Я не сознаю ничего от неудовлетворённого голода. Жажда вновь растекается по моим венам и артериям, обжигает в тысячу раз сильнее вербены.
Где-то на задворках сознания кричит разум, где-то далеко внутри остаются мысли о тебе, когда я впиваюсь клыками в шею жертвы…
Обескровленное тело отброшено в сторону, и меня настигают отчаяние и вина. Безысходность. За что, за что?! Падаю на колени, в кровь расцарапываю ладони о холодные, мёртвые камни. Сбиваю костяшки пальцев, бросаясь на немые стены. Мой полукрик-полустон тонет в пространстве и стучит в висках.
Я снова убила! Убила! Я – убийца. Убийца, убийца, убийца!
Остекленевший взгляд, навеки застывшая на её лице маска ужаса будут преследовать меня вечно. Я осталась наедине с моей жертвой в этом крохотном мирке отчаяния, боли и первобытных кошмаров.
Глава 22
– Неделя! Ты понимаешь, уже неделя, и она…
Клаус метался по кабинету, как раненный зверь. Элайджа уговорил его довериться ему и не принимать поспешных решений, но прошла уже неделя, а они так и не знали, где находилась Кэролайн. Клаус медленно сходил с ума от неизвестности. Не отчаяние, не боль, не страх убивали его, а именно неизвестность. Невозможность действовать. Невозможность помочь.
– Клаус, сядь, ради Бога, – Элайджа говорил ровно и успокаивающе.
Никогда ещё он не видел, чтобы его брат доходил до последней черты, настолько близко граничившей с сумасшествием. Ты так сильно любишь её? Вместе мы найдём выход. Немного, совсем немного. Мне нужно ещё два дня. Два дня, чтобы узнать, где она.
Но и Элайджу пугала неизвестность. Его очень беспокоило состояние брата. И он искренне переживал за ту маленькую светловолосую девочку, какой знал когда-то Кэролайн Форбс.

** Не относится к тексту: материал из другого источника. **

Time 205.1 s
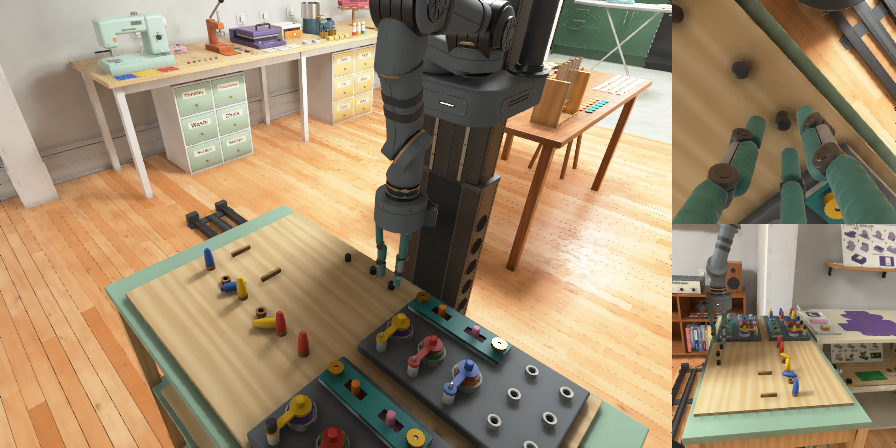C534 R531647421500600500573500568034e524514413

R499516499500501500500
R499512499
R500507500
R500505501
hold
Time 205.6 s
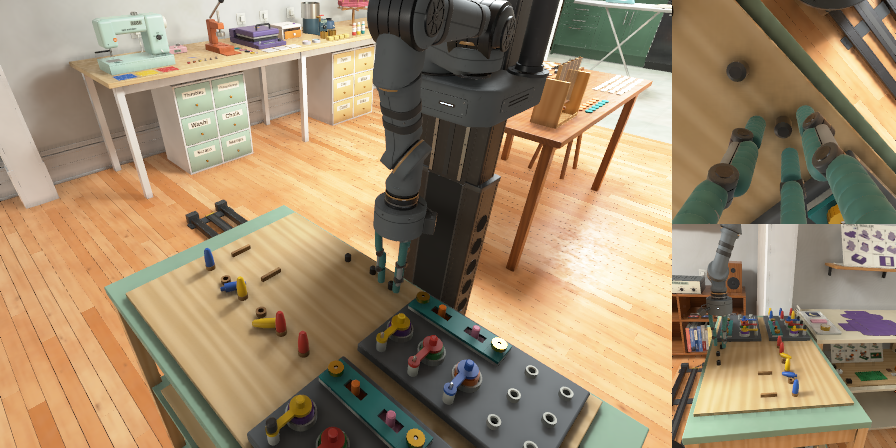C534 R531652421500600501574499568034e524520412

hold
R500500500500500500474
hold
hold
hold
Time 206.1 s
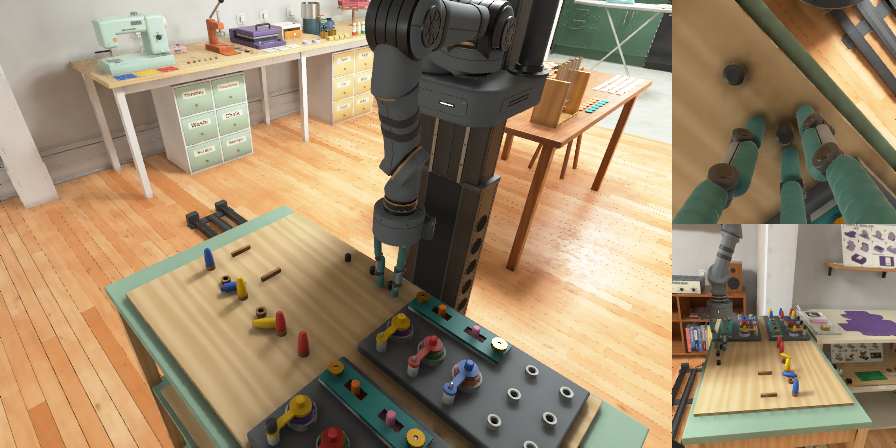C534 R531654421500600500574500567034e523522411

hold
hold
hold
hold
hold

Он переживал за её мать, которая никак не могла оправиться от потрясения и страха и находилась в больнице на попечении Мередит Фелл. Он переживал за свою семью, от которой не осталось практически ничего. Он переживал за весь мир, за всех понемногу, но количество тех, за кого он тревожился, не уменьшало остроты тревоги.
Элайджа встал и силой усадил Клауса на диван. Налил полный бокал бурбона и протянул брату. Клаус молча взял бокал и осушил одним глотком. Элайджа вновь наполнил бокал и протянул брату.

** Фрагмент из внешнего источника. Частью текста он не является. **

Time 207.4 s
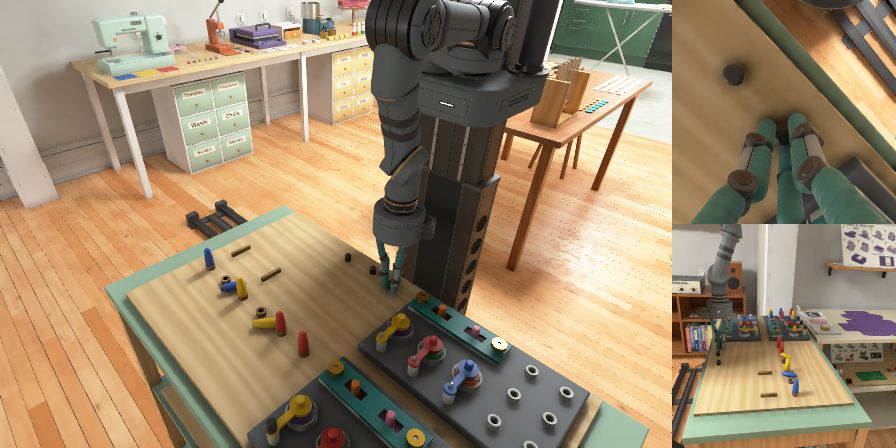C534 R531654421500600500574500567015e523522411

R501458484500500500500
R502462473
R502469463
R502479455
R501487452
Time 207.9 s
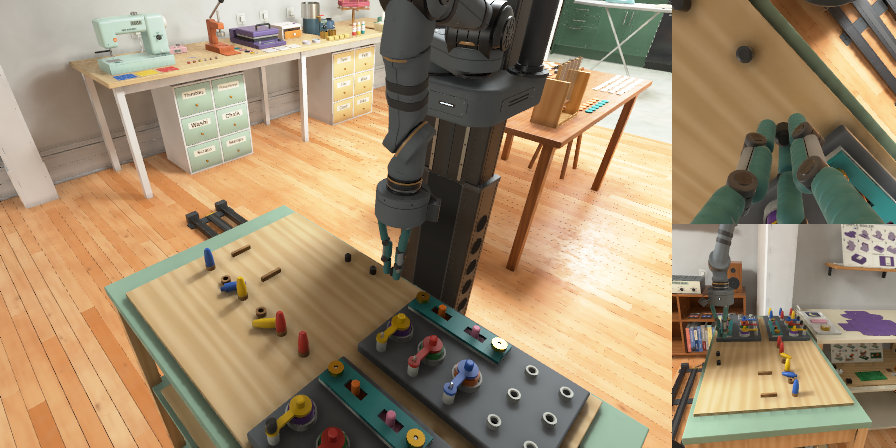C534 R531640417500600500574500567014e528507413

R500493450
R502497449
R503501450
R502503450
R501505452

– Алкоголика из меня хочешь сделать? – мрачно усмехнулся Клаус.
– Древнего алкоголика, раз уж ты по-другому не можешь.
Элайджа нагнулся к Клаусу, и его лицо оказалось на одном уровне с лицом брата. Элайджа положил руки на плечи Клауса и заглянул в его глаза.

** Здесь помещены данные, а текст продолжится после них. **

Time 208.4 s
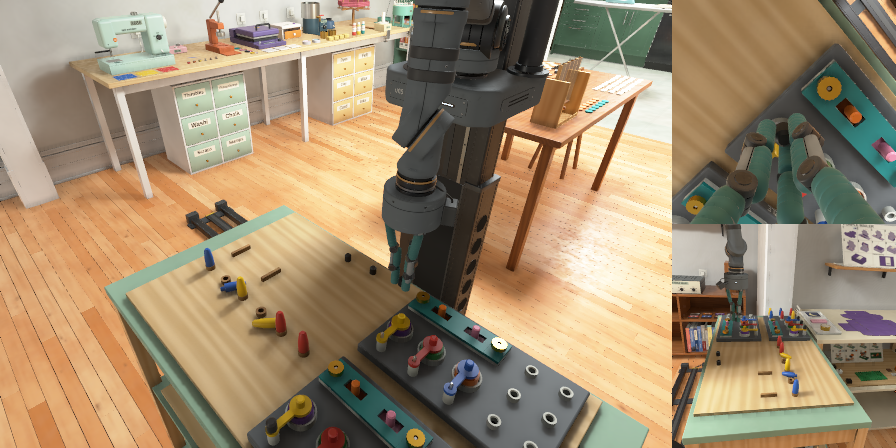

– Ради Бога, Клаус, мне иногда кажется, что ты сходишь с ума. Я понимаю, тебе тяжело сейчас. Тебе хуже, чем кому бы то ни было. Но я прошу, возьми себя в руки, брат. Пожалуйста. Это нужно мне. Это нужно тебе. Это нужно ей, в конце концов. Ты можешь взять себя в руки ради неё? Дай мне два дня. Ещё два дня, и мы узнаем, где он держит её. Два дня неизвестности, и мы поможем ей. Возьми себя в руки. Нельзя торопиться. Иначе мы можем потерять всё. Ты ведь понимаешь, Клаус.
Элайджа вглядывался в лицо брата, словно пытаясь прочесть в нём ответ.
– Два дня, – лицо Клауса исказилось от боли. – Два дня. Я понимаю, нам нельзя совершить ошибку. Да, я понимаю.
Элайджа сел рядом с Клаусом, взял бокал из его рук и допил оставшуюся на дне янтарную жидкость. Клаус откинулся на спинку дивана и закрыл глаза.
– Два дня… – беззвучно шевельнулись его губы.
Элайджа бросил бокал в стену. Клаус вздрогнул и открыл глаза. За эту неделю старший брат ещё ни разу не выходил из себя, не совершал таких поступков. Элайджа крепко обнял брата.
– Что бы ни случилось, я всегда буду с тобой. Тебе тяжело, я знаю, но мне, чёрт возьми, тоже тяжело. Возьми себя в руки, брат.
Элайджа разжал руки, встал и вышел из кабинета. Сегодня ему предстояло сделать ещё очень многое.
Клаус потянулся к бутылке, но потом отбросил её от себя и вскочил.
– А ведь ты прав, чёрт побери, ты прав, Элайджа! Не мне одному плохо. И если тяжело нам, то как же тяжело должно быть ей!.. Моя боль смешна по сравнению с болью Кэролайн. Я должен взять себя в руки. Это единственный наш шанс помочь ей.
Клаус вылетел из кабинета вслед за братом.
– Элайджа! Обсудим подробности плана.